Single by Brainstorm

from the album Stormin'
- B-side: "Stormin'"
- Released: 1977
- Recorded: 1977
- Genre: Soul; disco;
- Length: 7:39 (12") 3:00 (7") 3:45 (7")
- Label: Tabu Records
- Songwriter(s): Trenita Womack "Bongo Lady Way", Belita Woods
- Producer(s): Jerry Peters

= Lovin' Is Really My Game =

"Lovin' Is Really My Game" is a 1977 song by American group Brainstorm, and is the lead single from their debut album Stormin'. The song was written by lead singer, Belita Woods along with Trenita Womack "Bongo Lady Way".

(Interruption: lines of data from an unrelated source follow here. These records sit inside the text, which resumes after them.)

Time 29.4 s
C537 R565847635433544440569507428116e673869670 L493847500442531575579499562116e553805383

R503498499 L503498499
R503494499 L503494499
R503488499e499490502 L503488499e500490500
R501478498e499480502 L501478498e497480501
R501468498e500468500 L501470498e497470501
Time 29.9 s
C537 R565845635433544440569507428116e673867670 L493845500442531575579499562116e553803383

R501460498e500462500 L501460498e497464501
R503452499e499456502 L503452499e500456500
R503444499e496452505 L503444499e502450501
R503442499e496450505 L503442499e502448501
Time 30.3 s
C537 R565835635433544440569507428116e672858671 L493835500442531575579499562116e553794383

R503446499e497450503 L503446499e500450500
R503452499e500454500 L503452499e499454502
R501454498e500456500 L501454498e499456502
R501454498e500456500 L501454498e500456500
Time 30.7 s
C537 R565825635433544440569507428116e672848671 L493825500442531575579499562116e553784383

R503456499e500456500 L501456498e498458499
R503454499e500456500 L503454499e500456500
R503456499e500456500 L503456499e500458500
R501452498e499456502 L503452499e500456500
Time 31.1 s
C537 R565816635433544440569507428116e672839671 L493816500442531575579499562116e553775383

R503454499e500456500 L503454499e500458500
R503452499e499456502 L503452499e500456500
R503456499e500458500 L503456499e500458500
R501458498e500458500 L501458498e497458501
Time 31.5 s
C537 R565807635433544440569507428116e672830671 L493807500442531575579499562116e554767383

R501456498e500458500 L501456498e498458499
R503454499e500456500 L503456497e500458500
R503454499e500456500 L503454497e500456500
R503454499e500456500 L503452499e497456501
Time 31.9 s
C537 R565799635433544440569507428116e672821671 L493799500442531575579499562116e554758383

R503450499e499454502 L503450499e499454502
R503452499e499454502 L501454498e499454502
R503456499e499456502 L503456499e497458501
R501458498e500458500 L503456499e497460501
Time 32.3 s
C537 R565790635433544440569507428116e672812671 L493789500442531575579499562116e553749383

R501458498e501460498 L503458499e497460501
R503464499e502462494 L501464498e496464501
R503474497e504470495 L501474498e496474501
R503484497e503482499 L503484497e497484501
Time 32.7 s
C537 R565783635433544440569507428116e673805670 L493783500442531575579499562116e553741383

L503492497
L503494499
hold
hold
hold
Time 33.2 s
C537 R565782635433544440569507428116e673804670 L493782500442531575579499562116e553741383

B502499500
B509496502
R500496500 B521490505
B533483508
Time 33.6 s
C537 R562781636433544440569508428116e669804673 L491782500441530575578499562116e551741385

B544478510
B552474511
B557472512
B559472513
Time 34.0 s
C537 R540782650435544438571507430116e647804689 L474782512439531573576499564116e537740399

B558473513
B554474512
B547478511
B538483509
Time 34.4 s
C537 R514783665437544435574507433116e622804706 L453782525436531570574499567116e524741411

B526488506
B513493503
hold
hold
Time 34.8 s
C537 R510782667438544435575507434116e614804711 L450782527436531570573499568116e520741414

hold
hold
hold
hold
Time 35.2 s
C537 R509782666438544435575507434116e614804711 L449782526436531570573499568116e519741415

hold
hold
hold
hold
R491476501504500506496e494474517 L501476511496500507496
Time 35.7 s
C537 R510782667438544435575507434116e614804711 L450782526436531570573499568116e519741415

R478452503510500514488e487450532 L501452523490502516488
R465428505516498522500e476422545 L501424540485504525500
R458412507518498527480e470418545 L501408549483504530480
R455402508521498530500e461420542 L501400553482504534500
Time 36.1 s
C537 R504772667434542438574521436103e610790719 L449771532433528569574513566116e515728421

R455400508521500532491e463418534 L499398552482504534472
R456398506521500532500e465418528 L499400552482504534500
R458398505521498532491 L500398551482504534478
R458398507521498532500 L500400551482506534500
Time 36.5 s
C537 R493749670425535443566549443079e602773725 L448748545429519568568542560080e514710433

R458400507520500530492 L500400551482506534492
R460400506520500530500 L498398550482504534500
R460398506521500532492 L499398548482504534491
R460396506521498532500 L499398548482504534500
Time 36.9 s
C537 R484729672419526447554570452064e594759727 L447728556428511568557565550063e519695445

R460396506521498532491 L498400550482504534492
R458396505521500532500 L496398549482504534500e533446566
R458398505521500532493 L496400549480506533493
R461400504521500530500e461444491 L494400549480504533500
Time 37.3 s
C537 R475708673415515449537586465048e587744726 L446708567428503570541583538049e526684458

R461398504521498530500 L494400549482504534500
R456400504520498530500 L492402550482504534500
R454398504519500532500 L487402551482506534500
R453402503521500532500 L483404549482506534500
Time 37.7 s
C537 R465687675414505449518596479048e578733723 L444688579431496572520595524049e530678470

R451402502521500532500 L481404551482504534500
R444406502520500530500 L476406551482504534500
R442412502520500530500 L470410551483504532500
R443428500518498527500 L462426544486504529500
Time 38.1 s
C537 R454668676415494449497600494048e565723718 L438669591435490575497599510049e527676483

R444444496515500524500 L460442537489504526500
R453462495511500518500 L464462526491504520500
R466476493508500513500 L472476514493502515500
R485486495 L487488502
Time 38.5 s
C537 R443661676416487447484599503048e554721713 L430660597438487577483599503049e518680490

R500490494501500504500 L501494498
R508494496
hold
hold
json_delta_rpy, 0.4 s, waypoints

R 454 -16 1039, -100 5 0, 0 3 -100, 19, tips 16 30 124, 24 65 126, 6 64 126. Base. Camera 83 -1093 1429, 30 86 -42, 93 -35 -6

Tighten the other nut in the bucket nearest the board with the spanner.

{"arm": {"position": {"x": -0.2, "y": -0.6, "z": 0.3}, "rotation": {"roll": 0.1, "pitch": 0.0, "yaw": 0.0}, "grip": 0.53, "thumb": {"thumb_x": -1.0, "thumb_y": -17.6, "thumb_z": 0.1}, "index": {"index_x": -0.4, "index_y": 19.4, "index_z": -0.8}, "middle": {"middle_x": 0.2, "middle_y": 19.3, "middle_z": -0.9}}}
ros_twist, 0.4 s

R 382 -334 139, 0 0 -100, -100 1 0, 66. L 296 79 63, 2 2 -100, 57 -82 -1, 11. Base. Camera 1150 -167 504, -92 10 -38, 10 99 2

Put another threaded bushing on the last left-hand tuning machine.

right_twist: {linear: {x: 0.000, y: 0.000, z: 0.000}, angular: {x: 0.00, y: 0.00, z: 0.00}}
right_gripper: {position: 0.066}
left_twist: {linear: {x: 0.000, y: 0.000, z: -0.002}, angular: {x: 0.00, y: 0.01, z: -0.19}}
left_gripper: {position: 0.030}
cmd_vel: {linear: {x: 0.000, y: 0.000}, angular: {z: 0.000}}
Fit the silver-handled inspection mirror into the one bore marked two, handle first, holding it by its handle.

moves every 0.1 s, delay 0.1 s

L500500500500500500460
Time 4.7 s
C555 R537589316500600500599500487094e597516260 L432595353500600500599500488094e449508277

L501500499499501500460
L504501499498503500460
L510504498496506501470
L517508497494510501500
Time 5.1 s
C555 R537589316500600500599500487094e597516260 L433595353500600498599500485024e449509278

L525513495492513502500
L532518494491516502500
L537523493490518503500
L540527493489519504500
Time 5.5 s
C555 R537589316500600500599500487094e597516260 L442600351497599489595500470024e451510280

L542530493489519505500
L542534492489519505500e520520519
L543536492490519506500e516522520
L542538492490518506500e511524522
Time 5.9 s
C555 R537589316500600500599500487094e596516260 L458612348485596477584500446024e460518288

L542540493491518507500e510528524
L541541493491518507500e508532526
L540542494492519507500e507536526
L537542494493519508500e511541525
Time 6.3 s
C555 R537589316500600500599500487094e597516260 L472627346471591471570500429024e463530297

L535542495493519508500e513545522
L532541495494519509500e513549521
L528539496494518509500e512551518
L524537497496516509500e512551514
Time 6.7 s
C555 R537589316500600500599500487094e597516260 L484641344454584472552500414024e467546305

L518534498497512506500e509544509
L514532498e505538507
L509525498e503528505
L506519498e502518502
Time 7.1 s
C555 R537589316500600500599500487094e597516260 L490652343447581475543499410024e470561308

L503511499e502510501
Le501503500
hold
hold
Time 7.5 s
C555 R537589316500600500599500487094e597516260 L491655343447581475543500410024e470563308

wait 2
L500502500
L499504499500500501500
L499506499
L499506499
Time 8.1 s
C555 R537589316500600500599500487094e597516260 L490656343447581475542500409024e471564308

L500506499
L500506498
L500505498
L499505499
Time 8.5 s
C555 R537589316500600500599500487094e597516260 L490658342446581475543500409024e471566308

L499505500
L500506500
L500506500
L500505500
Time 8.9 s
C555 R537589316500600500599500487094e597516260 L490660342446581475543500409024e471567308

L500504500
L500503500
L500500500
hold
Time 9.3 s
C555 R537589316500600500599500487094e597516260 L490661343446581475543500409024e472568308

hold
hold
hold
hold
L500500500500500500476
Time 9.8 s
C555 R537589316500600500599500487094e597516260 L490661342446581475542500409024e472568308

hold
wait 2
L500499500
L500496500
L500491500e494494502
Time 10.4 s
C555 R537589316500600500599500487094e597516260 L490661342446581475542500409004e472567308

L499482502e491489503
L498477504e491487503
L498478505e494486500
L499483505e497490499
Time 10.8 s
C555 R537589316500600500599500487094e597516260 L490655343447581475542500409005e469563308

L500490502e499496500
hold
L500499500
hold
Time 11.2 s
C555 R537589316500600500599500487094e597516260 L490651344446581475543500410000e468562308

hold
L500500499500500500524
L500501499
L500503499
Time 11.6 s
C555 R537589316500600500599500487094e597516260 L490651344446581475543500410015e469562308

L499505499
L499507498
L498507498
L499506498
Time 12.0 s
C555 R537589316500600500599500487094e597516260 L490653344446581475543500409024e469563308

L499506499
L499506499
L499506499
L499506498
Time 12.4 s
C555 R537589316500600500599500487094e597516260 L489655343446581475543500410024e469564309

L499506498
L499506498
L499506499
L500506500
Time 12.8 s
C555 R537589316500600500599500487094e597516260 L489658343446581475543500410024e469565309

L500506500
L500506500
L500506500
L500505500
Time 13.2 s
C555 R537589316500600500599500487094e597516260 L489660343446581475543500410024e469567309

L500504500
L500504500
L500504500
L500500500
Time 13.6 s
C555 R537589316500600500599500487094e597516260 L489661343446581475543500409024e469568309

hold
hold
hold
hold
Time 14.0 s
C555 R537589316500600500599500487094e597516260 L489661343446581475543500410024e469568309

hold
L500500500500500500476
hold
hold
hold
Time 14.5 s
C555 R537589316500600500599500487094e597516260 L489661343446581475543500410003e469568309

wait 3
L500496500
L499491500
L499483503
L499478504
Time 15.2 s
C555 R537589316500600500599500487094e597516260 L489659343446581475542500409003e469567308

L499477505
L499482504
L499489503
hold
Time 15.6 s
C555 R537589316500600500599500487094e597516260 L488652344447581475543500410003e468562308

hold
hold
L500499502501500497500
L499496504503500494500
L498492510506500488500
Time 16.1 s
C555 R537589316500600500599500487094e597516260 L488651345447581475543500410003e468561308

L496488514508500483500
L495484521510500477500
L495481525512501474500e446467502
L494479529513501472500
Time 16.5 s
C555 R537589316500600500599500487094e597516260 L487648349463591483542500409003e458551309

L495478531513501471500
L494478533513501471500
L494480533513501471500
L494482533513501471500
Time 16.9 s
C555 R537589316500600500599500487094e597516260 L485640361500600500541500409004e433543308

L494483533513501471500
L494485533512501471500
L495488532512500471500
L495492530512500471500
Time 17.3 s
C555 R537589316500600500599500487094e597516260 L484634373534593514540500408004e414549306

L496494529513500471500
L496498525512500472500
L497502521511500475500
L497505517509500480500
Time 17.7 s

The extended version of the song was released as a vinyl 7" single in two parts; A-side part 1 and B-side part 2. "Lovin' Is Really My Game" peaked at number fourteen on both the Billboard Disco Play chart, and Hot Soul chart.

==Charts==
===Weekly charts===

| Chart (1977) | Peak position |
|---|---|
| US Billboard Hot Soul Singles | 14 |
| US Billboard Hot Dance Club Play | 14 |

==Cover versions==
- In 1978, Betty Wright recorded a cover which is included on her album Betty Wright, Live.
- In 1984, dance music performer Zino made the top 30 on the dance chart with her recording.
- In 1984, disco singer Sylvester also covered the song on his album M-1015.
- In 2000, Ann Nesby went to number one on the dance chart for one week with her recording.